Психолог . И тут нужна уже не только психотерапия, но и психокоррекция – некоторое изменение характера. Стирание одних черт и воспитание других. Даже в условиях оснащённого психотерапевтического кризисного отделения такую коррекцию провести очень сложно. Мы показываем пациенту лишь общее направление, в котором он должен работать над собой, и делаем с ним первые шаги на этом пути. А по возможности помогаем ему и после выписки. Для таких людей очень желателен постоянный контакт со специалистами, занимающимися психокоррекцией или психоанализом, – тогда возможность попадания в новое кризисное состояние будет сведена до минимума. К сожалению, такое в нашей стране мало кто может себе позволить…

Пытаясь осмыслить увиденное и услышанное в кризисном стационаре, вспомнил я вдруг занятную сказку, прочитанную в далёком детстве. Речь в ней шла о двух любопытных лягушках, забравшихся в погреб и свалившихся в крынку со сметаной. Вот барахтаются эти квакуши в жидком жирном месиве и никак не могут выбраться. Дёргались, дёргались и наконец начали выбиваться из сил. Тогда одна и говорит: «Чем так без пользы ногами дрыгать, не лучше ли сразу утонуть? Всё равно ведь погибнем, а так – мучений меньше». А вторая ей отвечает: «Поступай как знаешь, подружка, а я до последней минуты буду барахтаться – глядишь, чего-нибудь да получится…» Первая сказала – и сделала: лапки сложила, бульк на дно и утонула. Другая же лягушка упорно, из последних сил продолжала плавать в сметане, дергаясь всеми лапками. И взбила-таки из сметаны масло! Отдохнула на твёрдой опоре, набралась сил да выпрыгнула вон из западни. Ах, какая поучительная сказка, хотя в те годы ничего особенного я из неё не вынес! Но вот пригодилась она вдруг при разгадке кризисного стационара.

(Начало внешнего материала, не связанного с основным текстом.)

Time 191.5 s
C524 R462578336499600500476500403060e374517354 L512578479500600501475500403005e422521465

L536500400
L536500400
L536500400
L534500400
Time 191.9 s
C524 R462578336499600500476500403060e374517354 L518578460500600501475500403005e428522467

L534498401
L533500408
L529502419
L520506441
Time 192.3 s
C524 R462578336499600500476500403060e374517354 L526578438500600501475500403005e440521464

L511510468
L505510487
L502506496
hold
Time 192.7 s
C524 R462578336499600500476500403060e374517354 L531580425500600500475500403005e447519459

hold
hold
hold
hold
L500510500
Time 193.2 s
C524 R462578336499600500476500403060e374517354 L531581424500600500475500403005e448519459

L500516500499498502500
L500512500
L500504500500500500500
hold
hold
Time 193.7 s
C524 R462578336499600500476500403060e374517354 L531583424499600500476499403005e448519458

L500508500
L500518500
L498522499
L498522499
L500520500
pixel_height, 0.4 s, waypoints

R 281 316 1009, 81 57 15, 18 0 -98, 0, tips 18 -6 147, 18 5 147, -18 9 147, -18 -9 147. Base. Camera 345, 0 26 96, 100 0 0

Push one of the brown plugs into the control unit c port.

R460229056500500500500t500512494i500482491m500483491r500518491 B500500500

Побывал я как-то здесь на одном из занятий группы социально-психологического тренинга. Семь пациентов под руководством врача оживлённо и детально обсуждали проблему одного из присутствующих – проблему, приведшую его сюда. Обсуждали, не стесняясь ни друг друга, ни, естественно, ведущего занятие психолога, ни меня – неизвестного им человека. Порой обсуждение это было резким, противоречивым и громким – таков смысл методики. И вот, после окончания занятия, когда я уже уходил из отделения, ко мне подошёл молодой человек, чью проблему обсуждали несколько минут назад. Спросил, откуда я, поинтересовался и моей личной жизнью. Разговорились. И как-то незаметно разговор перешёл на его ситуацию. Он сокрушался, жаловался на свою жену, совершенно не понимавшую его. Говорил, как ему тяжело. Советовался, что ему делать дальше. Кажется, он нашёл во мне понятливого собеседника. Я тактично кивал головой и отвечал что-то сочувствующее.

– Вы ещё придете сюда? – спросил он, когда мы прощались.

– Конечно, – ответил я, сохраняя взятый с самого начала разговора понимающий тон. – Приду, и не раз. Это моя работа.

– Обязательно приходите, мы ещё с вами поговорим, – радостно отреагировал мой случайный собеседник и в приподнятом настроении пошёл в свою палату.

И опять знакомое чувство душевного гнёта охватило меня. Но теперь я понял его природу! Помог этот человек. Искренне делясь со мной своими очень личными и, видимо, очень значимыми для него переживаниями, он натолкнул на разгадку неразрешимой и мучившей меня доселе загадки кризисного стационара. Постоянная готовность выплеснуть на другого, в той или иной степени близкого к нему человека, груз своих личных проблем и переживаний – вот что угнетало меня здесь более всего! Когда это происходило при мне, но с работающими здесь специалистами, я испытывал лишь опосредованную неосознанную тяжесть. Но как только дело коснулось меня – тут уже всё стало куда конкретнее и понятнее! Быть может, то был естественный эффект пребывания в стационаре, результат работы с пациентами врачей и психологов? Не знаю. Но мне почему-то кажется, что совсем наоборот – подавляющее большинство оказавшихся здесь людей именно потому здесь и собрались, что предрасположены к этому.

Почему же так происходит? Один в тяжелейшей ситуации сжимает зубы и борется с обстоятельствами, переделывает окружение, себя, черпая силы лишь из собственных резервов, и в конечном итоге выходит победителем. А другой в тривиальнейшей и даже смешной проблеме запутывается, как в трёх соснах. Подобно той лягушке быстро теряет силы и веру в них, готовый моментально схватиться за любую протянутую руку, активно ждёт эту руку помощи. Ведь нельзя же столь сложное явление объяснить так просто: этот слабый, а этот сильный? Тогда в чём тут дело?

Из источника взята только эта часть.